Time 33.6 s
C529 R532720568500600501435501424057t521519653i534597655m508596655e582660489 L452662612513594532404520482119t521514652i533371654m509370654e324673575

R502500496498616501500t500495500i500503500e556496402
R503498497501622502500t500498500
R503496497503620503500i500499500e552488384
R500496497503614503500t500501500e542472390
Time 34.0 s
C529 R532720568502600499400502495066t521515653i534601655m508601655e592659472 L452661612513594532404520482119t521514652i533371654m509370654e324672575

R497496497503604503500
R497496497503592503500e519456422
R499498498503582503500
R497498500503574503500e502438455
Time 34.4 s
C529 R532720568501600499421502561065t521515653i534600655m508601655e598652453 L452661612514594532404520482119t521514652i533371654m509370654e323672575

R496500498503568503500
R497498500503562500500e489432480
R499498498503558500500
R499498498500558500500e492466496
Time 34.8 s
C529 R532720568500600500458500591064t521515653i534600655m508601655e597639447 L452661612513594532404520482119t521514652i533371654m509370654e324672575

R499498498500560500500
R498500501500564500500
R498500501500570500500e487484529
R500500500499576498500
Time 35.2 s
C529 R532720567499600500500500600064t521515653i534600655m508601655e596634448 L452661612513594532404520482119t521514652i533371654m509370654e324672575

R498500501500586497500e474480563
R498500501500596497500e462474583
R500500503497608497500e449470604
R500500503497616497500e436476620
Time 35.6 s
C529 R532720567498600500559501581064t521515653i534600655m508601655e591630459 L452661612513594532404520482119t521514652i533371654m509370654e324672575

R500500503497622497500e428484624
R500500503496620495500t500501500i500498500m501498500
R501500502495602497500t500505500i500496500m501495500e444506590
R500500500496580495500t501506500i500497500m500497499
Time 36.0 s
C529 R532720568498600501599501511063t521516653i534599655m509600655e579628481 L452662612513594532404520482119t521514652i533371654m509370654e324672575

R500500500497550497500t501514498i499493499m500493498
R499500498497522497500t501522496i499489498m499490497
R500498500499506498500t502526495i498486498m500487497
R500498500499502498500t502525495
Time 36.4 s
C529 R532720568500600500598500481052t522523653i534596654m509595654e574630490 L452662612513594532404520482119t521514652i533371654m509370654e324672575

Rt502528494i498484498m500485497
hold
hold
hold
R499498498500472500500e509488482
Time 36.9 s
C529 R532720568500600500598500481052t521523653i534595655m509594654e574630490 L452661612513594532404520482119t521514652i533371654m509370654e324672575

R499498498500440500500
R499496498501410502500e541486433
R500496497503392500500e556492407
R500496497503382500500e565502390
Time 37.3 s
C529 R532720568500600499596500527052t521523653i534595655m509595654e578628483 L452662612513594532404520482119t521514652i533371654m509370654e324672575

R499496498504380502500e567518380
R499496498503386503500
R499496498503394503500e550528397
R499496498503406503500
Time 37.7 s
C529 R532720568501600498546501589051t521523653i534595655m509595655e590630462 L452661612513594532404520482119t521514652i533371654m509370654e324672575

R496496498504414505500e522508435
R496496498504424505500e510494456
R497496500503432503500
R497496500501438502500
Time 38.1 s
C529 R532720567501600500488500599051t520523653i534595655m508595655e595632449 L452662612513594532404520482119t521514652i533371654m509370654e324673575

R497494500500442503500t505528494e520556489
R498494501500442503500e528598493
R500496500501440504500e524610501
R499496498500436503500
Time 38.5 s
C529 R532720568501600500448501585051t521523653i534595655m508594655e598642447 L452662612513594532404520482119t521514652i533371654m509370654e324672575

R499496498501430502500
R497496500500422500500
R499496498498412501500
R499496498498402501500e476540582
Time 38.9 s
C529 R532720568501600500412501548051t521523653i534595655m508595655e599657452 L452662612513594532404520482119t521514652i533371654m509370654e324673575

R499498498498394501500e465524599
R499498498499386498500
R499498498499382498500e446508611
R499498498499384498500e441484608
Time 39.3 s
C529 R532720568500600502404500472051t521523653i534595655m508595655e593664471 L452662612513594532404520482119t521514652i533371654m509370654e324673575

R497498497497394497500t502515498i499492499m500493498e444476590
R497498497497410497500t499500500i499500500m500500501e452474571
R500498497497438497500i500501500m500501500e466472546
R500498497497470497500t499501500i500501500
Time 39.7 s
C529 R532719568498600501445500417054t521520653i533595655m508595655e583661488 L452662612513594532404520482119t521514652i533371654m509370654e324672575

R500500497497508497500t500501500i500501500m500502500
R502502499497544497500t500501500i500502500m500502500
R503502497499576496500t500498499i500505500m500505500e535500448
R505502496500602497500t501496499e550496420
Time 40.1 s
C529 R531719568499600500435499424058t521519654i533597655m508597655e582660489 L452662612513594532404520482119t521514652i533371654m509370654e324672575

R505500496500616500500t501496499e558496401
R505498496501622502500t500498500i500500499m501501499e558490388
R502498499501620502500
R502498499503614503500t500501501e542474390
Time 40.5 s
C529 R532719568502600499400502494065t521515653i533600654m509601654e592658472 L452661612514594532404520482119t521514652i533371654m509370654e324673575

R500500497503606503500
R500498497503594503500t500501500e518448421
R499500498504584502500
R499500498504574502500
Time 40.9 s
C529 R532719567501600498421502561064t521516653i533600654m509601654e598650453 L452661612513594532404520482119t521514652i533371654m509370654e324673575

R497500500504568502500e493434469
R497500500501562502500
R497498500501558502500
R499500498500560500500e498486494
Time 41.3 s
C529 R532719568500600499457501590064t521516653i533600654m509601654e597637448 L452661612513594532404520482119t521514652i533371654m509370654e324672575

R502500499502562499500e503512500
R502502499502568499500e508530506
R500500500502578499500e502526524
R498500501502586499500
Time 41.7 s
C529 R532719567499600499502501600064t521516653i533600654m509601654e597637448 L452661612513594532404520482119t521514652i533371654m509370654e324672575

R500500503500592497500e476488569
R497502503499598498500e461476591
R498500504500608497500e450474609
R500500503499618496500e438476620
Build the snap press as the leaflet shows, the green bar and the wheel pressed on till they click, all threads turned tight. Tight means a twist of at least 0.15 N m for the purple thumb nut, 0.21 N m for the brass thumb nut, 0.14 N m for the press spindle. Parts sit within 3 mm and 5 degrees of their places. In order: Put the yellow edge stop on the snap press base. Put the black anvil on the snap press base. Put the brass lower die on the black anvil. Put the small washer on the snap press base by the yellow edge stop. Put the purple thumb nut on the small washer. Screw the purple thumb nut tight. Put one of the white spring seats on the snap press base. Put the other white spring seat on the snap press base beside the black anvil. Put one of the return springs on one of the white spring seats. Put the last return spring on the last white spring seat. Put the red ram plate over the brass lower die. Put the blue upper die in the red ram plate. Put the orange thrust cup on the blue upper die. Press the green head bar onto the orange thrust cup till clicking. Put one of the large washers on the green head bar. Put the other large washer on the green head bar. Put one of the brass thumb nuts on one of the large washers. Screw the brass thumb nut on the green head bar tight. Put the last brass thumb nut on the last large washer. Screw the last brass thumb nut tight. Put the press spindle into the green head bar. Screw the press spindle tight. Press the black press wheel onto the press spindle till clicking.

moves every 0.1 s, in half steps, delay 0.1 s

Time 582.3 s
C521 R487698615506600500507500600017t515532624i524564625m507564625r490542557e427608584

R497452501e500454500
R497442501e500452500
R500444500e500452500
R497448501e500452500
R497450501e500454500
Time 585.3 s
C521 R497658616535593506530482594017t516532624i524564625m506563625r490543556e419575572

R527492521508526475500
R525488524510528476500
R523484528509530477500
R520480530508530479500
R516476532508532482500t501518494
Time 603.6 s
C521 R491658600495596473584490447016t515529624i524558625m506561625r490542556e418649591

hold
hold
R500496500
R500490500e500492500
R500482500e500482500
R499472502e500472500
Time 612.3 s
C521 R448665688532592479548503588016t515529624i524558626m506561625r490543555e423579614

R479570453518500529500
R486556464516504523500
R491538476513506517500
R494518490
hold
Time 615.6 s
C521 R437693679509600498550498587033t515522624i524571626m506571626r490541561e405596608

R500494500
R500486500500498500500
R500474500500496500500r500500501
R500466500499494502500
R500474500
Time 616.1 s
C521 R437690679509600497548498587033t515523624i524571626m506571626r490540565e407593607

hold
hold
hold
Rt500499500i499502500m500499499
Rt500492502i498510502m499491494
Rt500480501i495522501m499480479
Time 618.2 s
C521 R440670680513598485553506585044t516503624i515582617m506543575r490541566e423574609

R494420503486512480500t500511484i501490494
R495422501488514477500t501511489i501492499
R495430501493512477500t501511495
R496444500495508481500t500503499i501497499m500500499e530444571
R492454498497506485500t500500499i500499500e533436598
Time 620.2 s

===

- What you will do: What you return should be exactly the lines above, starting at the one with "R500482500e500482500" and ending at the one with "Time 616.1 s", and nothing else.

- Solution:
R500482500e500482500
R499472502e500472500
Time 612.3 s
C521 R448665688532592479548503588016t515529624i524558626m506561625r490543555e423579614

R479570453518500529500
R486556464516504523500
R491538476513506517500
R494518490
hold
Time 615.6 s
C521 R437693679509600498550498587033t515522624i524571626m506571626r490541561e405596608

R500494500
R500486500500498500500
R500474500500496500500r500500501
R500466500499494502500
R500474500
Time 616.1 s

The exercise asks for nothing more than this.